Estimation of arrival time now becomes a process of transposing the physics formula for Average Speed:

Time (ETA) = Total Distance / Average Speed
Distance – Summation of breadcrumb intra-distances
Average Speed – The average speed on all the GPS device readings

Here, distance was calculated by summing the distances of each breadcrumb point from the localized bus location to the bus stop taking into consideration the direction of the bus and composition of the route. The composition of the route proved to be an important factor in our estimation, because if the route is cyclic the calculation is different compared to if its not. The route can be cyclic as in the bus ends at the same location it start but using non-overlapping roads where as non-cyclic or linear bus routes use the same roads to go and come back to the main station. Therefore if the bus is going away from the bus stop in question then the breadcrumbs leading away from the bus stop needs to be calculated before calculating the breadcrumbs towards the bus stop. Remember these distances are stored so a simple query can yield this results

Now there’s the problem of average speed, was solved this by tracking not only the GPS location of the devices but also the time it was taken. Using a transposition of the same formula before the speed was determined

Average Speed = Total Distance / Total Time

So for example if the bus took 10mins (600 seconds) to travel 1000 meters then the average speed would be 1.67 meters / second. The ETA will update and become more accurate over time and as more devices are sharing their locations on the bus.

Proposed Usage

The main interface for this system will be via a mobile app. Users will choose the bus stop they want to go to and the bus stop they’re currently on. This is transferred to a server that then uses this information to estimate where the bus is and estimated time of arrival. It will then display the time of arrival to the user. If the server has no GPS device to collect readings from (no one is sharing their location or no one is on the bus) then it will failover to the established bus route schedule. Once the bus arrives and the user board the bus, the app will detect that the bus is in close proximity to the user and ask the user if they’re on the bus. If the user answers in the affirmative, then the app will start sending the location of the device to the server which will be used in further localizing the bus for other passengers waiting for the bus.

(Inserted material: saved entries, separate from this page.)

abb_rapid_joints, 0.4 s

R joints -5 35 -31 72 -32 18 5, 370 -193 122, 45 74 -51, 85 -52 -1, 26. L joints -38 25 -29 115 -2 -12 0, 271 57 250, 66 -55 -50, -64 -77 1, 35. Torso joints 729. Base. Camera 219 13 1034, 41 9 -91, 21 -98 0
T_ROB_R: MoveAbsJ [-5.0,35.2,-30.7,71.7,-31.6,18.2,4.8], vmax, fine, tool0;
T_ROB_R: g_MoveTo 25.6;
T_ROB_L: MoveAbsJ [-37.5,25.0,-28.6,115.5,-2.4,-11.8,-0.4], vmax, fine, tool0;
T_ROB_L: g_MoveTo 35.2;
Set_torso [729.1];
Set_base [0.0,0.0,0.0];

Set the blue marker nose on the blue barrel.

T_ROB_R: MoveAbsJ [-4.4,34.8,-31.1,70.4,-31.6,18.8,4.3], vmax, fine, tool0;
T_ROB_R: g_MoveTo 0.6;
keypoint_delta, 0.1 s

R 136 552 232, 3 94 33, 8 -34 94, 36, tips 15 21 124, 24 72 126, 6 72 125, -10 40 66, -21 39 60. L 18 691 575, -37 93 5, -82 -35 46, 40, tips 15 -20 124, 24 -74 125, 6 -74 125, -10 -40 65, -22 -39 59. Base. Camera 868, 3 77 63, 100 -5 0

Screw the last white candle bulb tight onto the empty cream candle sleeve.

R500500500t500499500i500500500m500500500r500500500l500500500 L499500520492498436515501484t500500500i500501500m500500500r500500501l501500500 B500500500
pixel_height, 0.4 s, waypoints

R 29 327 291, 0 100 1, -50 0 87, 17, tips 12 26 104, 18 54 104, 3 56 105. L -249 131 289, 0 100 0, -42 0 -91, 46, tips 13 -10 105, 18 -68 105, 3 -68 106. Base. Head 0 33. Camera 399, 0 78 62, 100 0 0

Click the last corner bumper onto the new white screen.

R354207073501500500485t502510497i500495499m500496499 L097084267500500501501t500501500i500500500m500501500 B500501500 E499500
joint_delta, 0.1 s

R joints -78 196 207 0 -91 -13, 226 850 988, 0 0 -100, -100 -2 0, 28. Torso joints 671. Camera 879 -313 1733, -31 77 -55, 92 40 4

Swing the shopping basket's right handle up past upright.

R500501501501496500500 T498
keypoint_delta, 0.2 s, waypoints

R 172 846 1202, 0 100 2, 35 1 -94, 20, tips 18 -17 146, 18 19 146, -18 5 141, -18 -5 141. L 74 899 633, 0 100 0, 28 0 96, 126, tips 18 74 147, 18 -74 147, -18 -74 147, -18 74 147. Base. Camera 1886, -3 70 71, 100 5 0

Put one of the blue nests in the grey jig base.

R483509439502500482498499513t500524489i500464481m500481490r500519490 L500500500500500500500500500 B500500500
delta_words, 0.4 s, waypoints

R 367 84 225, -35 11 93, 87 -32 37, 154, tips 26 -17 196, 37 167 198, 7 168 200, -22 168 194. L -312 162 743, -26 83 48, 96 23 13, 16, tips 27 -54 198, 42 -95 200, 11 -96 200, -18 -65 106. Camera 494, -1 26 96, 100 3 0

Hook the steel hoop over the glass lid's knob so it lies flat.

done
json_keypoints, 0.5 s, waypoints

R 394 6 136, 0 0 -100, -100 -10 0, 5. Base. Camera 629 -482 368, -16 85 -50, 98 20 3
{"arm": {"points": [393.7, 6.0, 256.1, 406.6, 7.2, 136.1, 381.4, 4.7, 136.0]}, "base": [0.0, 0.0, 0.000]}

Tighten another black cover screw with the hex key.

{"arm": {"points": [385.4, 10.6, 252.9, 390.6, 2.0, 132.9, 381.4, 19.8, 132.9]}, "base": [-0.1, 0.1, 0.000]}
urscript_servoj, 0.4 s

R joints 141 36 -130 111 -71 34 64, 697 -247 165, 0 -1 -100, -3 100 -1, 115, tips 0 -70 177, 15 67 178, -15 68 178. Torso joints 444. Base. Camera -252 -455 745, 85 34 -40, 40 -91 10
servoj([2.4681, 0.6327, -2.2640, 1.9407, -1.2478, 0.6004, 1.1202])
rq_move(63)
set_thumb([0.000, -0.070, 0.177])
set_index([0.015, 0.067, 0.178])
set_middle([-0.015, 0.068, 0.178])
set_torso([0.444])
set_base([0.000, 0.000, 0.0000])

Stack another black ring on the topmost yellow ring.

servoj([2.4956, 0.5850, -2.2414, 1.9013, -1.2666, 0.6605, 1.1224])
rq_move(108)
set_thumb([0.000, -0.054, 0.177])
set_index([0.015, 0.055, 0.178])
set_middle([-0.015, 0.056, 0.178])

Considerations and Limitations

There were a few issues we had to take into consideration when designing this system. The system was designed to track one bus, we have not tested the viability of tracking multiple buses using this system.

Conclusion

The tracking project provided a very practical approach to a real world problem that passengers experience when using public transportation. We learnt that by using crowd sourced GPS points and known GPS locations on the bus route we where able to transform a uniform probability distribution to solve the problem of estimating how long the bus will take to arrive. This solves a huge problem in the transportation industry. We have noticed pedestrians at bus stops checking their watch or running after a bus that was missed be seconds. Our approach is on a small scale but If transportation agencies used a larger approach to this project, then it would be beneficial to their customers and public opinion of the agency. This project determined the solution is viable and proposed a more accurate, low cost estimation system primarily for passengers.